On 06/07/2018 07:59 AM, Michal Privoznik wrote:
>
https://bugzilla.redhat.com/show_bug.cgi?id=1552092
>
> If there's a long running job it might cause us to wait 30
> seconds before we give up acquiring job. This may cause trouble
s/job/the job/
s/may cause trouble/is problematic/
> to interactive applications that fetch stats repeatedly every few
> seconds.
>
> Solution is to introduce
The solution is...
> VIR_CONNECT_GET_ALL_DOMAINS_STATS_BEST_EFFORT flag which tries to
> acquire job but does not wait if acquiring failed.
>
> Signed-off-by: Michal Privoznik <mprivozn(a)redhat.com>
> ---
> include/libvirt/libvirt-domain.h | 1 +
> src/libvirt-domain.c | 10 ++++++++++
> src/qemu/qemu_driver.c | 15 ++++++++++++---
> 3 files changed, 23 insertions(+), 3 deletions(-)
>
> diff --git a/include/libvirt/libvirt-domain.h b/include/libvirt/libvirt-domain.h
> index da773b76cb..1a1d34620d 100644
> --- a/include/libvirt/libvirt-domain.h
> +++ b/include/libvirt/libvirt-domain.h
> @@ -2055,6 +2055,7 @@ typedef enum {
> VIR_CONNECT_GET_ALL_DOMAINS_STATS_SHUTOFF = VIR_CONNECT_LIST_DOMAINS_SHUTOFF,
> VIR_CONNECT_GET_ALL_DOMAINS_STATS_OTHER = VIR_CONNECT_LIST_DOMAINS_OTHER,
>
> + VIR_CONNECT_GET_ALL_DOMAINS_STATS_BEST_EFFORT = 1 << 29, /* ignore stalled
domains */
"stalled"? How about "don't wait on other jobs"
Well, my hidden idea was also that we can "misuse" this flag to not wait
on other places too.
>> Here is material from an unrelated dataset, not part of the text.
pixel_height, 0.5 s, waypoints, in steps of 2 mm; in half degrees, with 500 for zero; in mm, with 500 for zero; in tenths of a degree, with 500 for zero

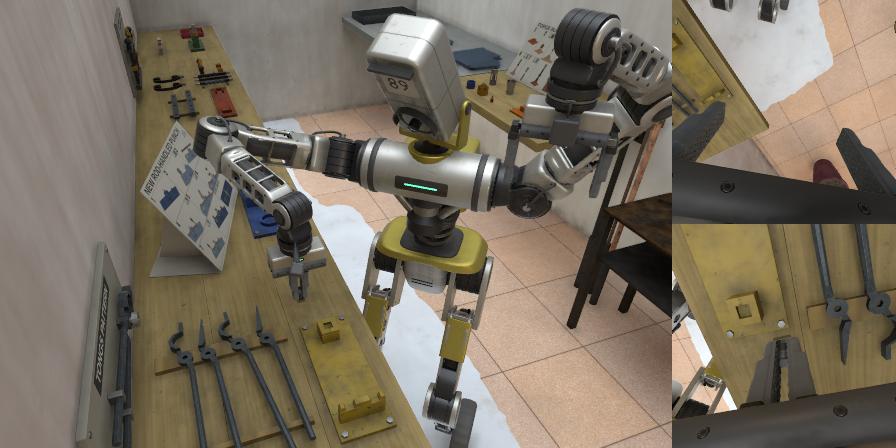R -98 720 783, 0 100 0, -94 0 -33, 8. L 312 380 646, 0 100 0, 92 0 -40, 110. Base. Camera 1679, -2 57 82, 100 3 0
For instance, if we find out (somehow) that a
domain is in D state, we would consider it stale even without any job
running on it. Okay, we have no way of detecting if qemu is in D state
right now, but you get my point. If we don't lock this flag down to just
domain jobs (that not all drivers have btw), we can use it more widely.
> VIR_CONNECT_GET_ALL_DOMAINS_STATS_BACKING = 1 << 30, /* include backing
chain for block stats */
> VIR_CONNECT_GET_ALL_DOMAINS_STATS_ENFORCE_STATS = 1U << 31, /* enforce
requested stats */
> } virConnectGetAllDomainStatsFlags;
> diff --git a/src/libvirt-domain.c b/src/libvirt-domain.c
> index d44b553c74..906b097adb 100644
> --- a/src/libvirt-domain.c
> +++ b/src/libvirt-domain.c
> @@ -11502,6 +11502,11 @@ virConnectGetDomainCapabilities(virConnectPtr conn,
> * fields for offline domains if the statistics are meaningful only for a
> * running domain.
> *
> + * Passing VIR_CONNECT_GET_ALL_DOMAINS_STATS_BEST_EFFORT in
> + * @flags means when libvirt is unable to fetch stats for any of
> + * the domains (for whatever reason) such domain is silently
> + * ignored.
> + *
So we're adding this for both capabilities and...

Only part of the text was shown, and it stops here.